Suzuki Puchar Polski: Dwie dogrywki w Lublinie! Trefl dołącza do finału
Anwil Włocławek - Trefl Sopot 91:93. Skrót meczu
Michał Nowakowski: Dla polskiej koszykówki to ogromne wyróżnienie, że takie mecze się odbywają
Rolands Freimanis: To był najlepszy w tym roku mecz w polskim baskecie
Działo się w drugim półfinale Suzuki Pucharu Polski w Lublinie! Ostatecznie po dwóch dogrywkach Trefl Sopot wygrał z Anwilem Włocławek 93:91.
Spotkanie od początku było bardzo wyrównane, a obie ekipy miały problemy ze skutecznością. To jednocześnie oznaczało, że żadna z drużyn nie mogła zbudować przewagi - chociaż starał się o to Michał Nowakowski. Ostatecznie dzięki trójce Phila Greene’a po 10 minutach było 19:15. Po rzucie z dystansu Luke’a Petraska Anwil był już lepszy o siedem punktów, ale po kilku chwilach do remisu podobnymi rzutami doprowadzili Jean Salumu i Rolands Freimanis. Trefl potrafił nawet wychodzić na prowadzenie - chociażby po rzucie Garretta Nevelsa - ale tylko na chwilę. Ostatecznie dzięki rzutom wolnym Malika Williamsa i Lee Moore’a pierwsza połowa zakończyła się wynikiem 34:32.

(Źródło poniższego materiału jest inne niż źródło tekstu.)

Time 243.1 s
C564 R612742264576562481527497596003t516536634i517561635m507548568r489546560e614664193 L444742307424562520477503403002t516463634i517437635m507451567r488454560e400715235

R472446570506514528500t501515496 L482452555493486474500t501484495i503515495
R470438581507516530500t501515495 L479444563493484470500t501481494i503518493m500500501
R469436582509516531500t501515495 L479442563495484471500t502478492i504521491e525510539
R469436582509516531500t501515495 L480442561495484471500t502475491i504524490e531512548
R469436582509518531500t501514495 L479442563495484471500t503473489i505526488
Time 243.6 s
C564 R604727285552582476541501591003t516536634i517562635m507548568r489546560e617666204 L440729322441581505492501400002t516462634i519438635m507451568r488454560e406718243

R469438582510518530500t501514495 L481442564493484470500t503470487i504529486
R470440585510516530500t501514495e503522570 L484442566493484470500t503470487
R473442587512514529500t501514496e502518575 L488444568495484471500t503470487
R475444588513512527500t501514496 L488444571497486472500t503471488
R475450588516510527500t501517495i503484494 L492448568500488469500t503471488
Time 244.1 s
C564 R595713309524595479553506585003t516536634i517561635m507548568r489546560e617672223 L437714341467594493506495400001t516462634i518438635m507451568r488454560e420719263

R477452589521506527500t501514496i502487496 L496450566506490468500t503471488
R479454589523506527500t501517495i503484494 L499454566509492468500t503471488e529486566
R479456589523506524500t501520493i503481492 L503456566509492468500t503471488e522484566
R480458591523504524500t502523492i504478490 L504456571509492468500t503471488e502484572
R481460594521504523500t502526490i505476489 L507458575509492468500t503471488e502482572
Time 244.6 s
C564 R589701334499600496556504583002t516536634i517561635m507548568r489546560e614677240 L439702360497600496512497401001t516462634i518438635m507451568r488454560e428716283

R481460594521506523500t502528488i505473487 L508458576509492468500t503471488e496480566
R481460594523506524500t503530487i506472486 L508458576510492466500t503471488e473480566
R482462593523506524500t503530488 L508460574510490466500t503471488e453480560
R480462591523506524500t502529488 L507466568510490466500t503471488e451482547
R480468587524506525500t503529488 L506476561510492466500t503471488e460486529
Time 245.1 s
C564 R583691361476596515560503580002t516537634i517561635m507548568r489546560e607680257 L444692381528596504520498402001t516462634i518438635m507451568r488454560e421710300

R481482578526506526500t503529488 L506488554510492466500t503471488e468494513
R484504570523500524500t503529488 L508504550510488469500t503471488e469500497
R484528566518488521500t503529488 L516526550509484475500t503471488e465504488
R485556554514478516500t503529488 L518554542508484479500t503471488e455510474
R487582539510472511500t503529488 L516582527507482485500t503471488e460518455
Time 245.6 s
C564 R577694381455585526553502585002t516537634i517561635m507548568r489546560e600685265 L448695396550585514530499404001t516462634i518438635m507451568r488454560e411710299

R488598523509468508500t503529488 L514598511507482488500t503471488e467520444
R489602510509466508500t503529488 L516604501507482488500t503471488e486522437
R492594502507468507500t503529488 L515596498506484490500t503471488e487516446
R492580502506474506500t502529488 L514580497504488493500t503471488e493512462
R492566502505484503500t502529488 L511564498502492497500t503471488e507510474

Garrett Nevels na początku trzeciej kwarty nie tylko doprowadzał do remisu, ale też dawał przewagę swojej ekipie. Skończyło się na serii 11:0 i pięciopunktowym prowadzeniu ekipy trenera Żana Tabaka. Ta sytuacja nie utrzymała się długo, bo szybko trójkami odpowiadał Lee Moore. Ostatecznie m. in. dzięki rzutom wolnym Gordona oraz Salumu po 30 minutach było 50:52. Luke Petrasek w kolejnej części meczu dość szybko doprowadził do kolejnego remisu. Później przewagę ekipie trenera dawał twardo grający w obronie Victor Sanders. Spotkanie cały czas było jednak niezwykle wyrównane. Na dwie minuty przed końcem sytuację zmieniał ponownie Rolands Freimanis - teraz to sopocianie byli na prowadzeniu. Wszystko zmieniało się jeszcze kilka razy. Na 12 sekund przed końcem po rzutach wolnych Greene’a był remis! Rzut na zwycięstwo oddał jeszcze Andrzej Pluta, ale nie trafił, a to oznaczało dogrywkę!
Dodatkowy czas gry nie był inny od pozostałych części spotkania - ciągle kibice w hali Globus w Lublinie oglądali wyrównane spotkanie. W końcówce Trefl miał pięć punktów przewagi, ale z takim stanem rzeczy nie chciał pogodzić się Lee Moore. Ostatecznie to jego trójka doprowadziła do drugiej dogrywki! W niej również nie zabrakło emocji, kluczowa najpierw była trójka Rolandsa Freimanisa, a następnie świetna postawa Garretta Nevelsa. Dzięki temu Trefl zwyciężył 93:91.
Garrett Nevels zdobył dla drużyny z Sopotu 30 punktów, 13 zbiórek i 3 asysty. Lee Moore rzucił 25 punktów dla Anwilu.
Trefl Sopot - Anwil Włocławek 93:91 (15:19, 17:15, 20:16, 14:16, 1. dogr. 12:12, 2. dogr. 15:13)
Trefl Sopot: Garrett Nevels 30, Rolands Freimanis 18, Jean Salumu 15, Andrzej Pluta 8, Jarosław Zyskowski 7, Michał Kolenda 7, Wesley Gordon 4, Ivica Radic 4, Błażej Kulikowski 0.
Anwil Włocławek: Lee Moore 25, Victor Sanders 16, Luke Petrasek 13, Michał Nowakowski 13, Phil Greene 10, Malik Williams 8, Kamil Łączyński 2, Josip Sobin 2, Dawid Słupiński 2.